Dalam pertemuan yang berlangsung hampir dua jam, dibahas antara lain tindakan yang dapat dilakukan untuk mencegah bertambahnya jumlah orang yang dikategorikan miskin akibat pembatasan produk kelapa sawit oleh Uni Eropa.

“Kardinal Turkson menyampaikan bahwa Ia concern dengan nasib petani sawit dan jutaan orang yang kehidupannya bergantung pada industri kelapa sawit ini. Beliau secara khusus menyatakan apa yang akan terjadi jika mereka ini, yang sebagian besar Muslim, tidak mempunyai penghasilan lagi. Karena itu, Kardinal Turkson menggagas untuk mengadakan seminar yang membicarakan hal ini di Universitas Kepausan di Vatican bulan depan, ” ujar Menko Luhut yang bertindak sebagai ketua Tim Negosiasi.

Seminar akan mengundang unsur-unsur dari Uni Eropa, perusahaan multi-nasional pengguna produk kelapa sawit, petani rakyat khususnya dari Malaysia dan Indonesia serta lenbaga-lembaga keagamaan.
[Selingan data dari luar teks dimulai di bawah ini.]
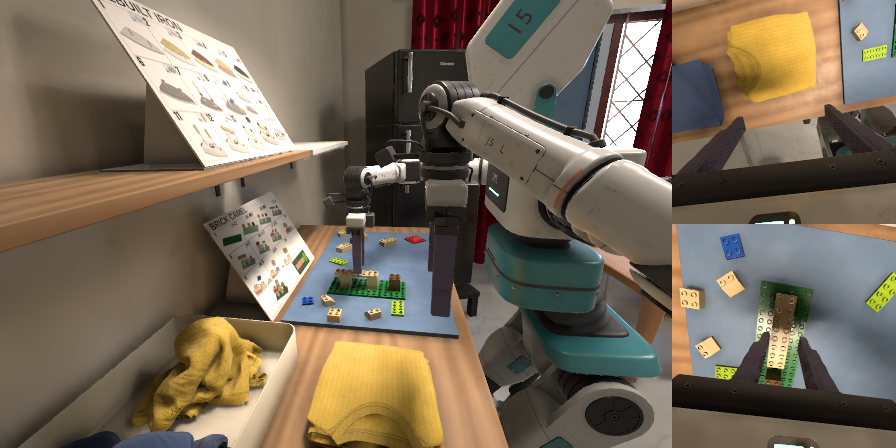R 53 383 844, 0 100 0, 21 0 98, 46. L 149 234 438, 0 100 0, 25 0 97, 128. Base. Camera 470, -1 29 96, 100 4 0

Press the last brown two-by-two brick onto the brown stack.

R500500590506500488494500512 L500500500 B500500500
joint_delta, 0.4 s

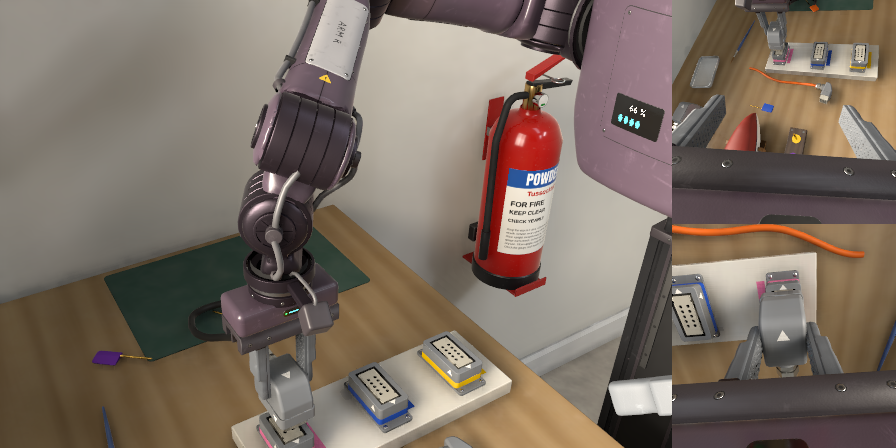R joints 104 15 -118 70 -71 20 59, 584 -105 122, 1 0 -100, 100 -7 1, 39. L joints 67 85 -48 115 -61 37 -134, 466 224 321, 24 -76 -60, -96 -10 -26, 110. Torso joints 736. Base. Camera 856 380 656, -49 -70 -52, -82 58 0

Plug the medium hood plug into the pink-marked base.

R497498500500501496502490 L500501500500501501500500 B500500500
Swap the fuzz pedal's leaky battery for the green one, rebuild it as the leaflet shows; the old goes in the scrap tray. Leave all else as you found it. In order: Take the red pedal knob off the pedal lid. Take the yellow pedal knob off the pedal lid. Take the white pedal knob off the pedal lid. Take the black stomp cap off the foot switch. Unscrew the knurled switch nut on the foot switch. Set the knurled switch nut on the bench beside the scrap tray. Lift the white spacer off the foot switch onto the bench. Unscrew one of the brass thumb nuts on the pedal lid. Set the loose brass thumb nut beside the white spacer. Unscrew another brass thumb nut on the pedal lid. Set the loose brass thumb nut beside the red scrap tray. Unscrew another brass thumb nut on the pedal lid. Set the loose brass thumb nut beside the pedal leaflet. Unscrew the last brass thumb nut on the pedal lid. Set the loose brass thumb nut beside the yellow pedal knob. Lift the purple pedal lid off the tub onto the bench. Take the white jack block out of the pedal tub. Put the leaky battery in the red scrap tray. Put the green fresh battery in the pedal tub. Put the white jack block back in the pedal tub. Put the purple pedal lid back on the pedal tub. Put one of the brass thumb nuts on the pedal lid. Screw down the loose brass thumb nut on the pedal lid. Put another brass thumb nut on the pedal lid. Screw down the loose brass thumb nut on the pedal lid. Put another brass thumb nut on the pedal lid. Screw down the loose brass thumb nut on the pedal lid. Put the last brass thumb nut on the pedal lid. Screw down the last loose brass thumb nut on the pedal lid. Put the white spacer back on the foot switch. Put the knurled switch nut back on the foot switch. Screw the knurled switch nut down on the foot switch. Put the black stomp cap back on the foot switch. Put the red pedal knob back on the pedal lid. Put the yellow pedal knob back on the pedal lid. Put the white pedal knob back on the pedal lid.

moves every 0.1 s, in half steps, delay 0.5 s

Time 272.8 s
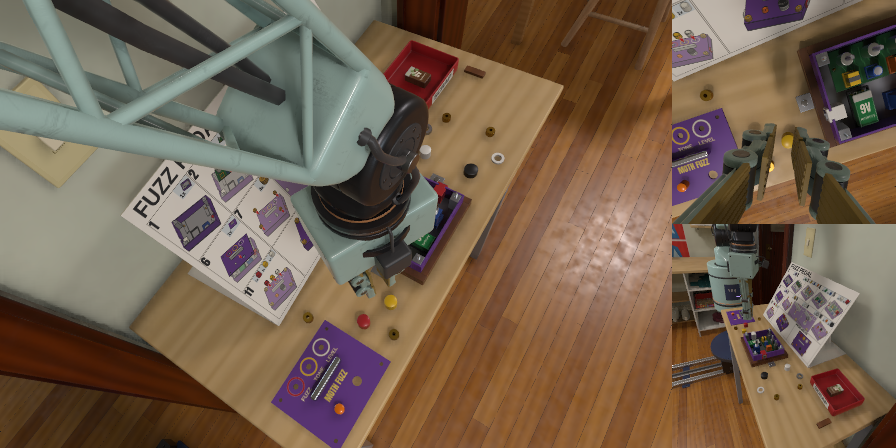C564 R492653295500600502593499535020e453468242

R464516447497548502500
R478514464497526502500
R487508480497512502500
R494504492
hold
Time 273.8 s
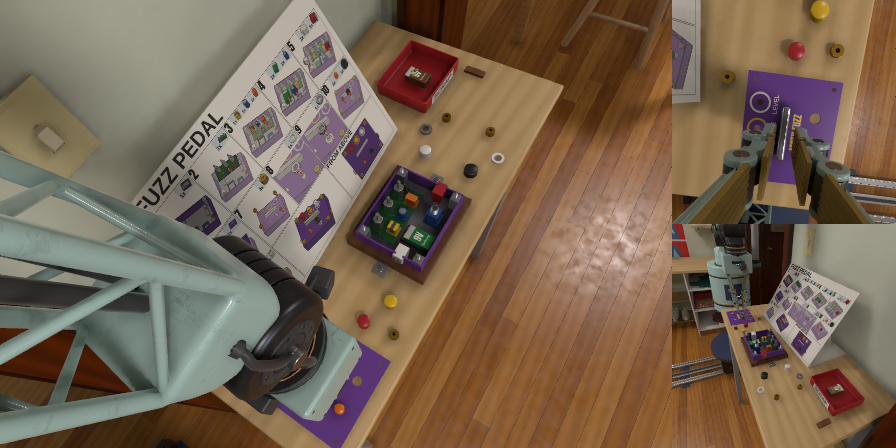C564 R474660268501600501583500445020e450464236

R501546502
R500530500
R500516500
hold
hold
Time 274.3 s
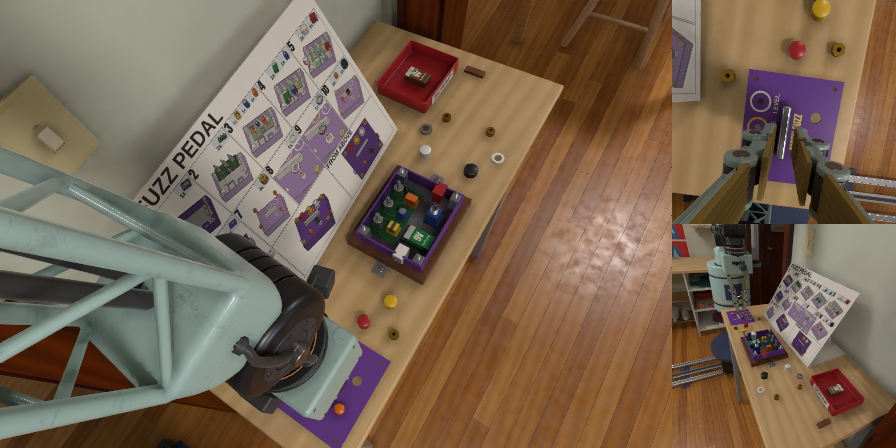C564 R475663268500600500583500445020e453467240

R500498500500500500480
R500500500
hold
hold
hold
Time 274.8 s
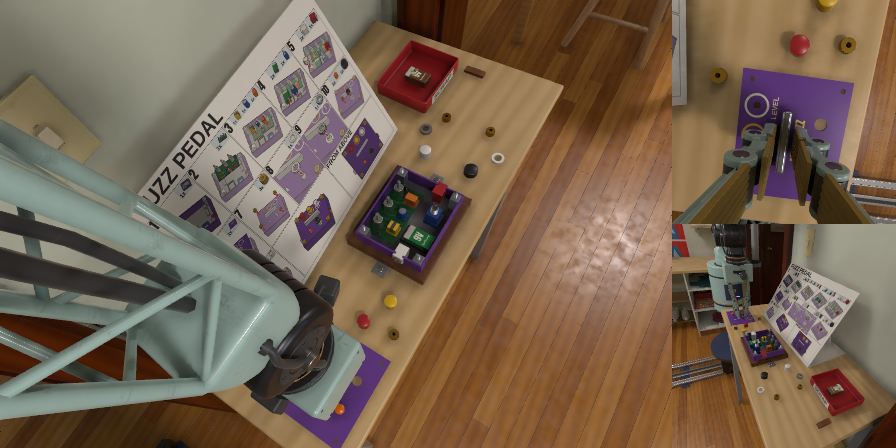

Menko Luhut mengusulkan untuk mengundang organisasi keagamaan terbesar seperti NU dan Muhammadiyah karena untuk Indonesia, yang dikhawatirkannya adalah tumbuhnya paham-paham radikal sebagai dampak dari kemiskinan.

Menko Luhut juga menjelaskan kepada Kardinal Turkson tindakan yang telah dilakukan Indonesia dalam aspek lingkungan hidup. Luhut memberi contoh mengenai pembersihan sungai Citarum yang sempat dicap sebagai sungai terkotor itu. Pembersihan itu tidak hanya dilakukan oleh masyarakat sipil, tetapi juga melibatkan ribuan personel TNI dan Polri.

Kardinal Turkson mengapresiasi usaha-usaha pemerintah dalam mengatasi berbagai masalah lingkungan termasuk pencurian ikan dan kebakaran hutan.

Sebelum bertemu Kardinal Turkson, Menko Luhut mengikuti audiensi umum yang diadakan di St, Peter’s Square bersama ratusan umat lainnya. Menko Luhut mendapat kesempatan berjabat tangan dengan Paus Fransiskus dan menyampaikan undangan dari Presiden Joko Widodo agar Paus bersedia berkunjung ke Indonesia.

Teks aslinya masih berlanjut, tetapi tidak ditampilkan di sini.